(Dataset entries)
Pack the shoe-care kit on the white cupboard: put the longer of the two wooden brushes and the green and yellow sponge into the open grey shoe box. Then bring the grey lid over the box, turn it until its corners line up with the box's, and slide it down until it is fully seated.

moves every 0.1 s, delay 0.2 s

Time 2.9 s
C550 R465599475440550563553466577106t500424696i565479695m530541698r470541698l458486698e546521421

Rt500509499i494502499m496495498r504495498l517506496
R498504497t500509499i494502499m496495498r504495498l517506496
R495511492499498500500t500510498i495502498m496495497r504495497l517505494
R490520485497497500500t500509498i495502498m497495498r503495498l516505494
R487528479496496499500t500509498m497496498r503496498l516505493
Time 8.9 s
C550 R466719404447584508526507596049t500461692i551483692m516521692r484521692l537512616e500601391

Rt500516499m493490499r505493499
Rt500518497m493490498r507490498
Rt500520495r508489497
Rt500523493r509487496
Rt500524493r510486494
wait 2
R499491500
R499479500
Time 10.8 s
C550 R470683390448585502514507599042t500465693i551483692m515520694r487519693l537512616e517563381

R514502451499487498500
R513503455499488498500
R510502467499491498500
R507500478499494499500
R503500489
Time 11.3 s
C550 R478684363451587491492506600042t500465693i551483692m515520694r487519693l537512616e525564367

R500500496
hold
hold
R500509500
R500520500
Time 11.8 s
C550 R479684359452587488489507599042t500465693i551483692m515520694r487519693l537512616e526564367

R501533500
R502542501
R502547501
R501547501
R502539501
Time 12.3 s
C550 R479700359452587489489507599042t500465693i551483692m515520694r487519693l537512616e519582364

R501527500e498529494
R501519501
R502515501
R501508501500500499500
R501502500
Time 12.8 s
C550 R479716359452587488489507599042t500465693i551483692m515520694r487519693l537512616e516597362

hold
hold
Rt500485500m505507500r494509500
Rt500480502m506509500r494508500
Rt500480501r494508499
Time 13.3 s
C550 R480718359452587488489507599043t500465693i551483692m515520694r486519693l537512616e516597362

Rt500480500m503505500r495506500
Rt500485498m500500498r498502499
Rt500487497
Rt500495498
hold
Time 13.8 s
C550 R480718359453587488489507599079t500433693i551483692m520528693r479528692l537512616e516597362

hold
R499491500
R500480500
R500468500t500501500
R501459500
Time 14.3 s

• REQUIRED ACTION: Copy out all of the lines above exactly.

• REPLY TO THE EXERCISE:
Pack the shoe-care kit on the white cupboard: put the longer of the two wooden brushes and the green and yellow sponge into the open grey shoe box. Then bring the grey lid over the box, turn it until its corners line up with the box's, and slide it down until it is fully seated.

moves every 0.1 s, delay 0.2 s

Time 2.9 s
C550 R465599475440550563553466577106t500424696i565479695m530541698r470541698l458486698e546521421

Rt500509499i494502499m496495498r504495498l517506496
R498504497t500509499i494502499m496495498r504495498l517506496
R495511492499498500500t500510498i495502498m496495497r504495497l517505494
R490520485497497500500t500509498i495502498m497495498r503495498l516505494
R487528479496496499500t500509498m497496498r503496498l516505493
Time 8.9 s
C550 R466719404447584508526507596049t500461692i551483692m516521692r484521692l537512616e500601391

Rt500516499m493490499r505493499
Rt500518497m493490498r507490498
Rt500520495r508489497
Rt500523493r509487496
Rt500524493r510486494
wait 2
R499491500
R499479500
Time 10.8 s
C550 R470683390448585502514507599042t500465693i551483692m515520694r487519693l537512616e517563381

R514502451499487498500
R513503455499488498500
R510502467499491498500
R507500478499494499500
R503500489
Time 11.3 s
C550 R478684363451587491492506600042t500465693i551483692m515520694r487519693l537512616e525564367

R500500496
hold
hold
R500509500
R500520500
Time 11.8 s
C550 R479684359452587488489507599042t500465693i551483692m515520694r487519693l537512616e526564367

R501533500
R502542501
R502547501
R501547501
R502539501
Time 12.3 s
C550 R479700359452587489489507599042t500465693i551483692m515520694r487519693l537512616e519582364

R501527500e498529494
R501519501
R502515501
R501508501500500499500
R501502500
Time 12.8 s
C550 R479716359452587488489507599042t500465693i551483692m515520694r487519693l537512616e516597362

hold
hold
Rt500485500m505507500r494509500
Rt500480502m506509500r494508500
Rt500480501r494508499
Time 13.3 s
C550 R480718359452587488489507599043t500465693i551483692m515520694r486519693l537512616e516597362

Rt500480500m503505500r495506500
Rt500485498m500500498r498502499
Rt500487497
Rt500495498
hold
Time 13.8 s
C550 R480718359453587488489507599079t500433693i551483692m520528693r479528692l537512616e516597362

hold
R499491500
R500480500
R500468500t500501500
R501459500
Time 14.3 s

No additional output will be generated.